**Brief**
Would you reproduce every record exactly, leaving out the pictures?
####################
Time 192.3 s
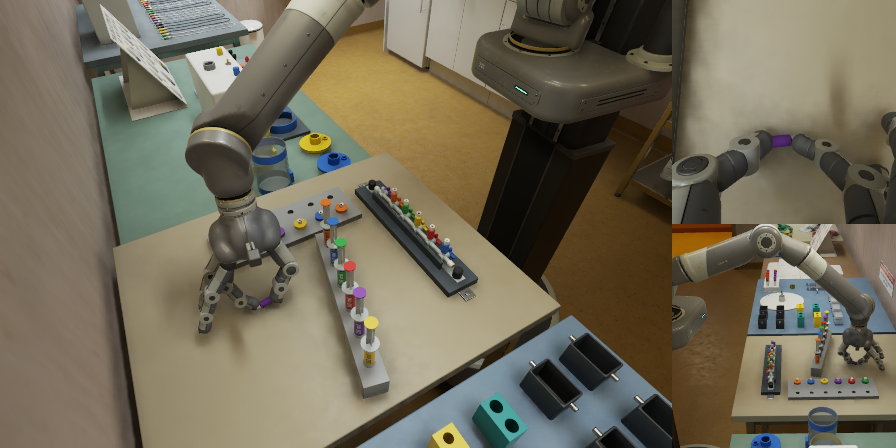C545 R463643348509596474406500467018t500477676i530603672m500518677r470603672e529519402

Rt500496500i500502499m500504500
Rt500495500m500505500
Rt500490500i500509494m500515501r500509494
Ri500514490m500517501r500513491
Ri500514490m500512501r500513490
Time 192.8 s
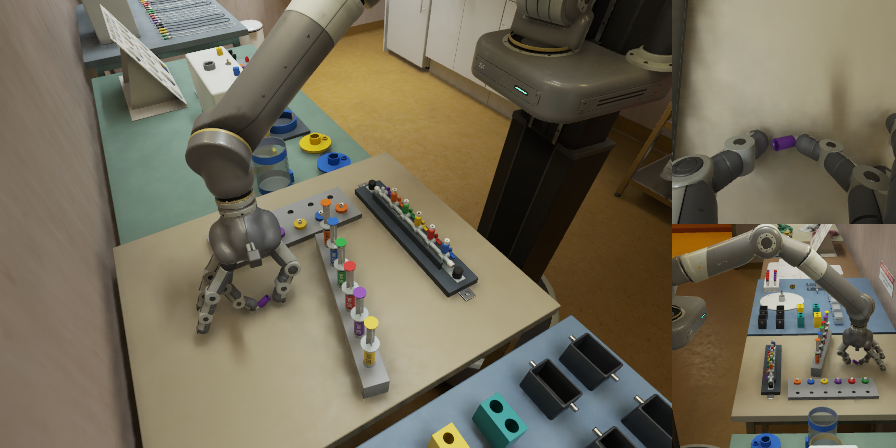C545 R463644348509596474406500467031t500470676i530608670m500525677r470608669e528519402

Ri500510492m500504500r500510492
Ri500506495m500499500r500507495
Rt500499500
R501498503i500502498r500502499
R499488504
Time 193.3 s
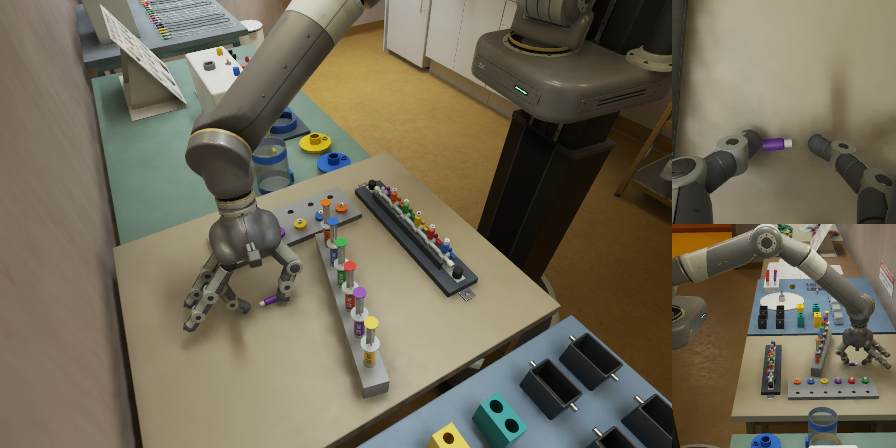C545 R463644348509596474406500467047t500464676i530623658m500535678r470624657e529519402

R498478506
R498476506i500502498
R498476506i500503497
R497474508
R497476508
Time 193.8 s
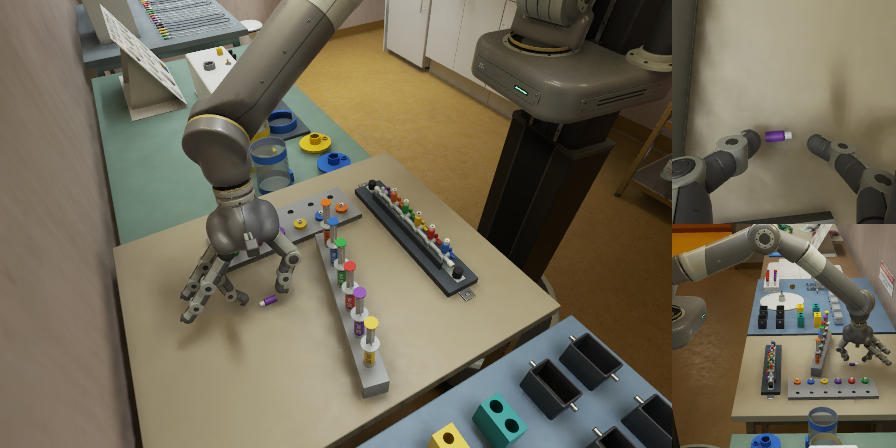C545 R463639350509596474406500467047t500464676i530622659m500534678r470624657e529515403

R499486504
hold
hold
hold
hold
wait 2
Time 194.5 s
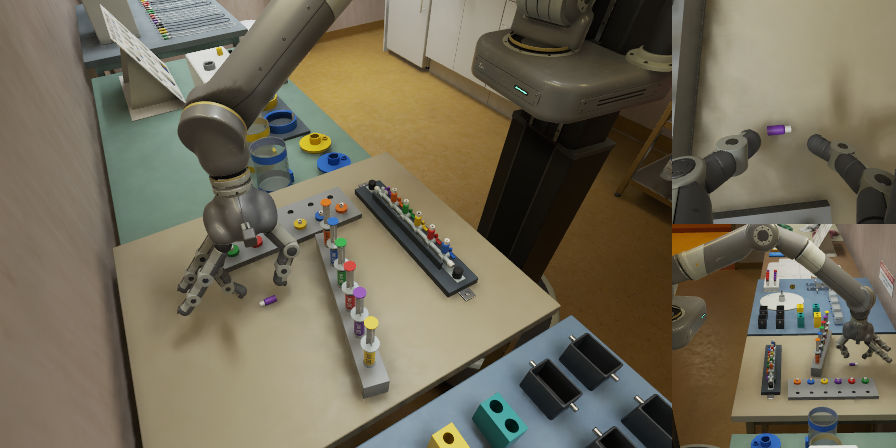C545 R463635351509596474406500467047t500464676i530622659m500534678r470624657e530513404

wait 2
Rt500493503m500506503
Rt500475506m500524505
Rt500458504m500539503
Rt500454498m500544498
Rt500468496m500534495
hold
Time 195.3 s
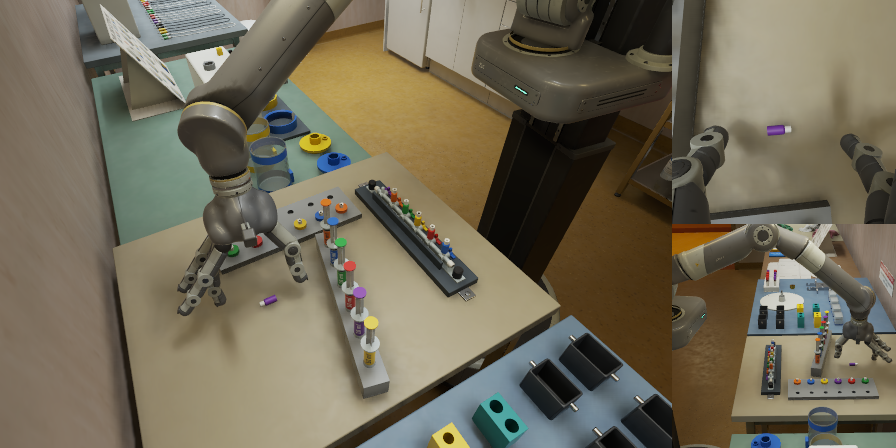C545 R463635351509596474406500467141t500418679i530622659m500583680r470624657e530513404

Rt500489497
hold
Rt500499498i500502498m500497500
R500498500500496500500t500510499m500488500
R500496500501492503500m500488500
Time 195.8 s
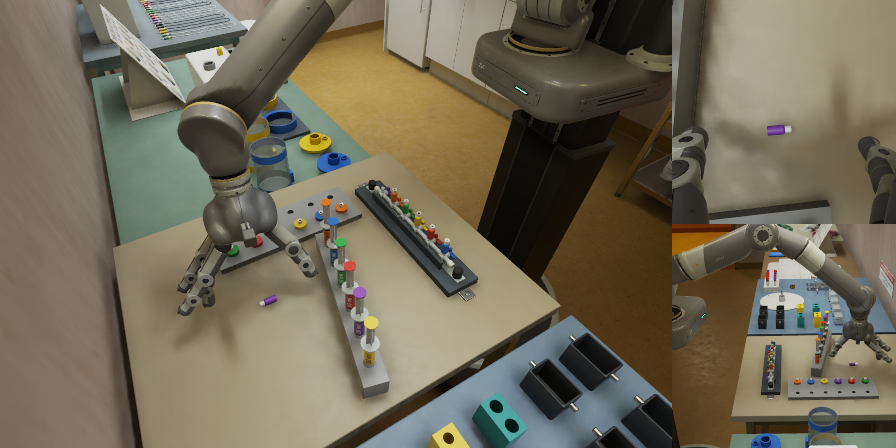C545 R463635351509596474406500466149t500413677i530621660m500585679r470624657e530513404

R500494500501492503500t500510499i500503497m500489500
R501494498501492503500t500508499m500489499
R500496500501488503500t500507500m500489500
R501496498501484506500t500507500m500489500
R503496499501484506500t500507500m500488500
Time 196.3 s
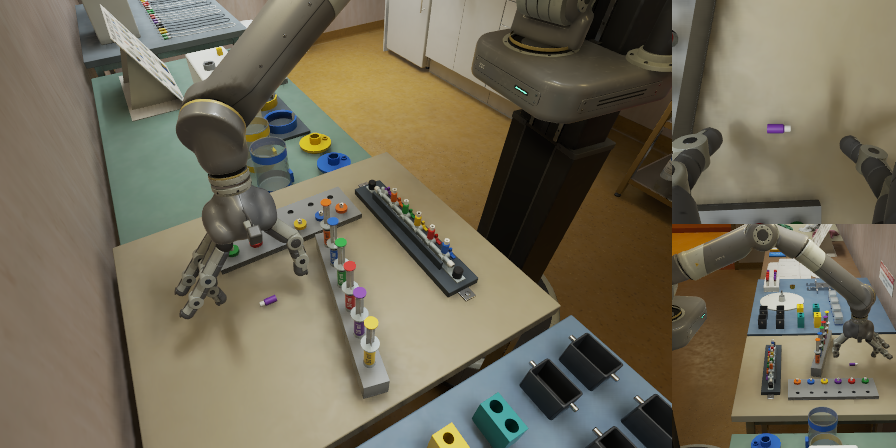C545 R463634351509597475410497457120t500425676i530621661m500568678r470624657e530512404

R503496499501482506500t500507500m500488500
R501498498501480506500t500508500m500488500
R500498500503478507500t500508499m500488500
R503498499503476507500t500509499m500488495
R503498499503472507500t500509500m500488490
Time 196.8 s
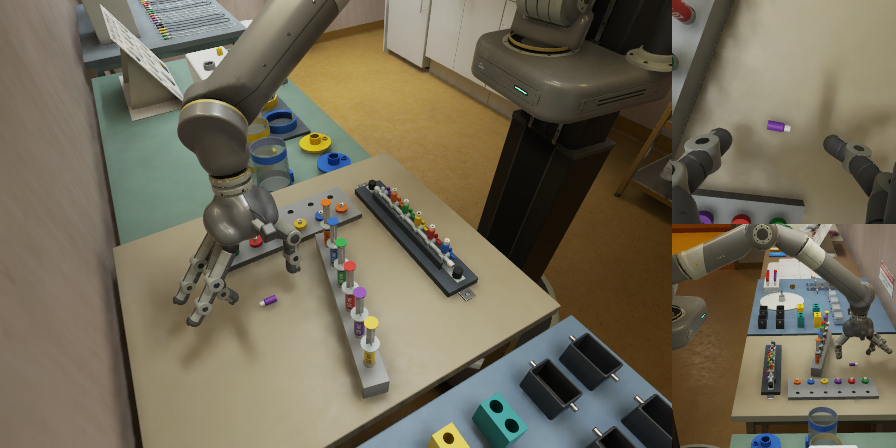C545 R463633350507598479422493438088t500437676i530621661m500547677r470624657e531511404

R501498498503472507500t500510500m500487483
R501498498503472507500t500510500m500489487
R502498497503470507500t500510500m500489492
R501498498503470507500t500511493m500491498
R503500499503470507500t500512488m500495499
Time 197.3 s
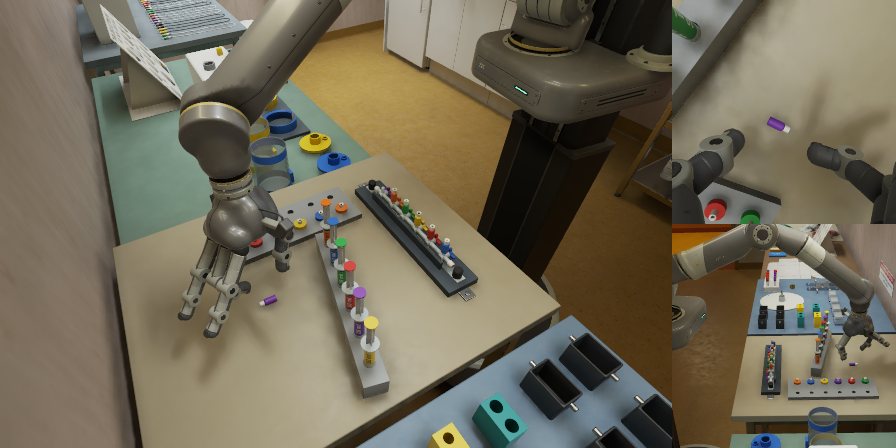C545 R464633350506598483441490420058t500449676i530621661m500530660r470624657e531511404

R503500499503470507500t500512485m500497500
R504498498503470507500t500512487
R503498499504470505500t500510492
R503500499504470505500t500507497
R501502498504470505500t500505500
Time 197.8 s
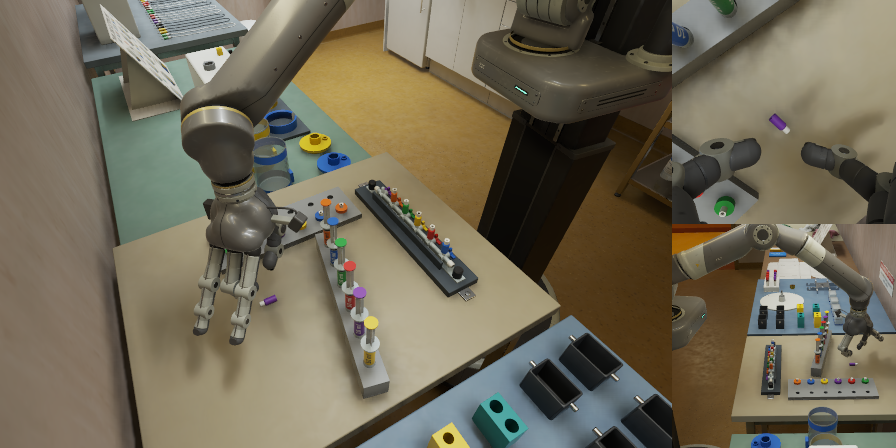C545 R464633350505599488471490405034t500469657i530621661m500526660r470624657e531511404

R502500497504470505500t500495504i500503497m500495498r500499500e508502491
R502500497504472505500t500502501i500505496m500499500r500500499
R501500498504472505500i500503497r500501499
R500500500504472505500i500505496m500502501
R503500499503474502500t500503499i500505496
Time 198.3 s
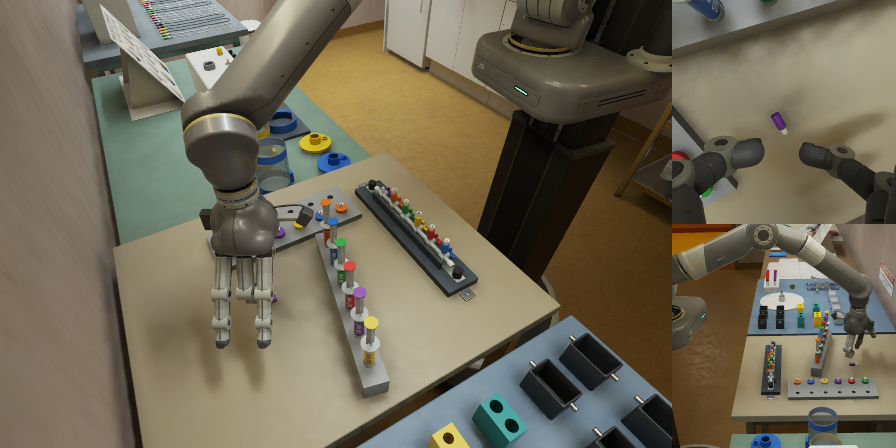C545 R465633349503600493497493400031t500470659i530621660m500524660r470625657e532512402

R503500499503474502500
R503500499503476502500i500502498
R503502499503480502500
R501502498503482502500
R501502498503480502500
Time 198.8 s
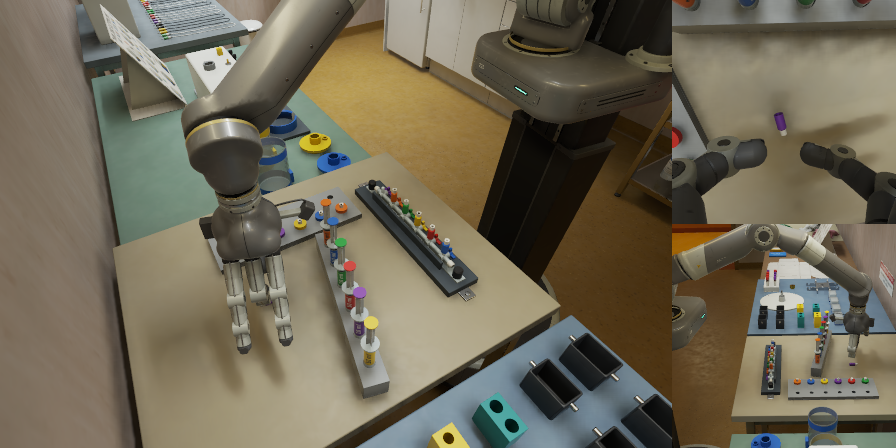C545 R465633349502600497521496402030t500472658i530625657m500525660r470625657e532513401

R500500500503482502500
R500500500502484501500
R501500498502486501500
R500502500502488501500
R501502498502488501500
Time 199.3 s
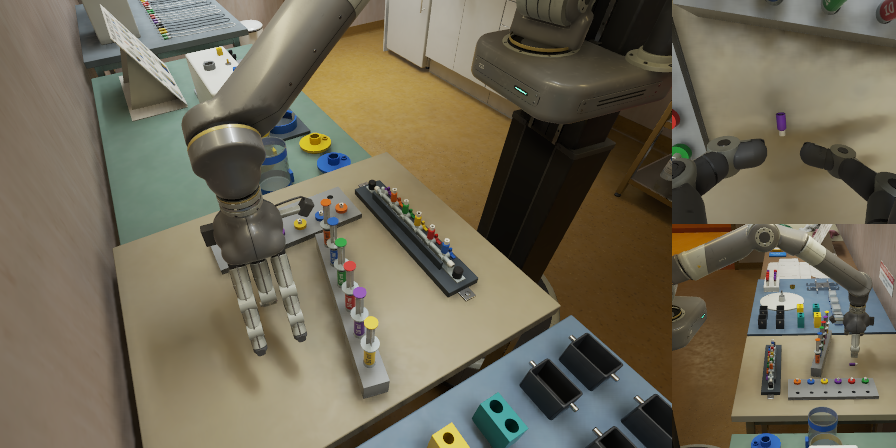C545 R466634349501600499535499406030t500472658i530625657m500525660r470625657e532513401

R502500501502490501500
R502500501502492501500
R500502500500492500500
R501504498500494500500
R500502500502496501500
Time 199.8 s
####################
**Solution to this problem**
Time 192.3 s
C545 R463643348509596474406500467018t500477676i530603672m500518677r470603672e529519402

Rt500496500i500502499m500504500
Rt500495500m500505500
Rt500490500i500509494m500515501r500509494
Ri500514490m500517501r500513491
Ri500514490m500512501r500513490
Time 192.8 s
C545 R463644348509596474406500467031t500470676i530608670m500525677r470608669e528519402

Ri500510492m500504500r500510492
Ri500506495m500499500r500507495
Rt500499500
R501498503i500502498r500502499
R499488504
Time 193.3 s
C545 R463644348509596474406500467047t500464676i530623658m500535678r470624657e529519402

R498478506
R498476506i500502498
R498476506i500503497
R497474508
R497476508
Time 193.8 s
C545 R463639350509596474406500467047t500464676i530622659m500534678r470624657e529515403

R499486504
hold
hold
hold
hold
wait 2
Time 194.5 s
C545 R463635351509596474406500467047t500464676i530622659m500534678r470624657e530513404

wait 2
Rt500493503m500506503
Rt500475506m500524505
Rt500458504m500539503
Rt500454498m500544498
Rt500468496m500534495
hold
Time 195.3 s
C545 R463635351509596474406500467141t500418679i530622659m500583680r470624657e530513404

Rt500489497
hold
Rt500499498i500502498m500497500
R500498500500496500500t500510499m500488500
R500496500501492503500m500488500
Time 195.8 s
C545 R463635351509596474406500466149t500413677i530621660m500585679r470624657e530513404

R500494500501492503500t500510499i500503497m500489500
R501494498501492503500t500508499m500489499
R500496500501488503500t500507500m500489500
R501496498501484506500t500507500m500489500
R503496499501484506500t500507500m500488500
Time 196.3 s
C545 R463634351509597475410497457120t500425676i530621661m500568678r470624657e530512404

R503496499501482506500t500507500m500488500
R501498498501480506500t500508500m500488500
R500498500503478507500t500508499m500488500
R503498499503476507500t500509499m500488495
R503498499503472507500t500509500m500488490
Time 196.8 s
C545 R463633350507598479422493438088t500437676i530621661m500547677r470624657e531511404

R501498498503472507500t500510500m500487483
R501498498503472507500t500510500m500489487
R502498497503470507500t500510500m500489492
R501498498503470507500t500511493m500491498
R503500499503470507500t500512488m500495499
Time 197.3 s
C545 R464633350506598483441490420058t500449676i530621661m500530660r470624657e531511404

R503500499503470507500t500512485m500497500
R504498498503470507500t500512487
R503498499504470505500t500510492
R503500499504470505500t500507497
R501502498504470505500t500505500
Time 197.8 s
C545 R464633350505599488471490405034t500469657i530621661m500526660r470624657e531511404

R502500497504470505500t500495504i500503497m500495498r500499500e508502491
R502500497504472505500t500502501i500505496m500499500r500500499
R501500498504472505500i500503497r500501499
R500500500504472505500i500505496m500502501
R503500499503474502500t500503499i500505496
Time 198.3 s
C545 R465633349503600493497493400031t500470659i530621660m500524660r470625657e532512402

R503500499503474502500
R503500499503476502500i500502498
R503502499503480502500
R501502498503482502500
R501502498503480502500
Time 198.8 s
C545 R465633349502600497521496402030t500472658i530625657m500525660r470625657e532513401

R500500500503482502500
R500500500502484501500
R501500498502486501500
R500502500502488501500
R501502498502488501500
Time 199.3 s
C545 R466634349501600499535499406030t500472658i530625657m500525660r470625657e532513401

R502500501502490501500
R502500501502492501500
R500502500500492500500
R501504498500494500500
R500502500502496501500
Time 199.8 s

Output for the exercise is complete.